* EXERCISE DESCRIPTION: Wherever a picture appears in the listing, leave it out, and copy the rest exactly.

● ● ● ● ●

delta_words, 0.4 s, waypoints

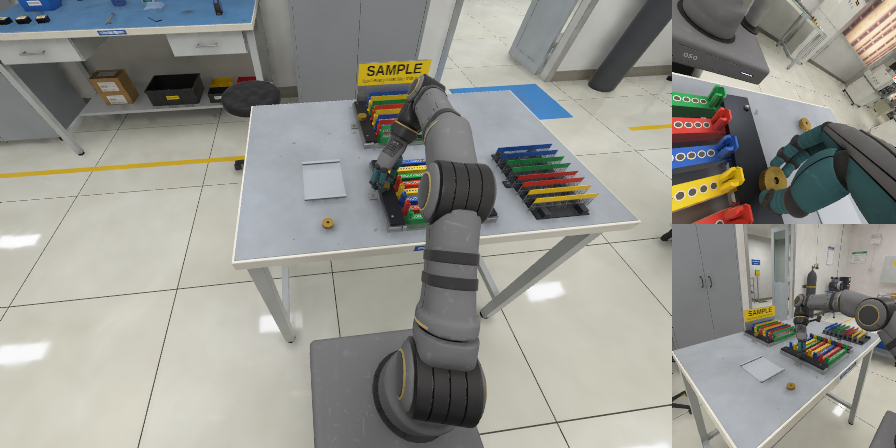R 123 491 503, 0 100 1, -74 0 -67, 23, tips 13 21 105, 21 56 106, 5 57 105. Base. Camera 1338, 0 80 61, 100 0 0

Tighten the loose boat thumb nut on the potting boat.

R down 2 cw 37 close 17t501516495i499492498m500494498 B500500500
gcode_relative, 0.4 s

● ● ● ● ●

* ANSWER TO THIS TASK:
delta_words, 0.4 s, waypoints

R 123 491 503, 0 100 1, -74 0 -67, 23, tips 13 21 105, 21 56 106, 5 57 105. Base. Camera 1338, 0 80 61, 100 0 0

Tighten the loose boat thumb nut on the potting boat.

R down 2 cw 37 close 17t501516495i499492498m500494498 B500500500
gcode_relative, 0.4 s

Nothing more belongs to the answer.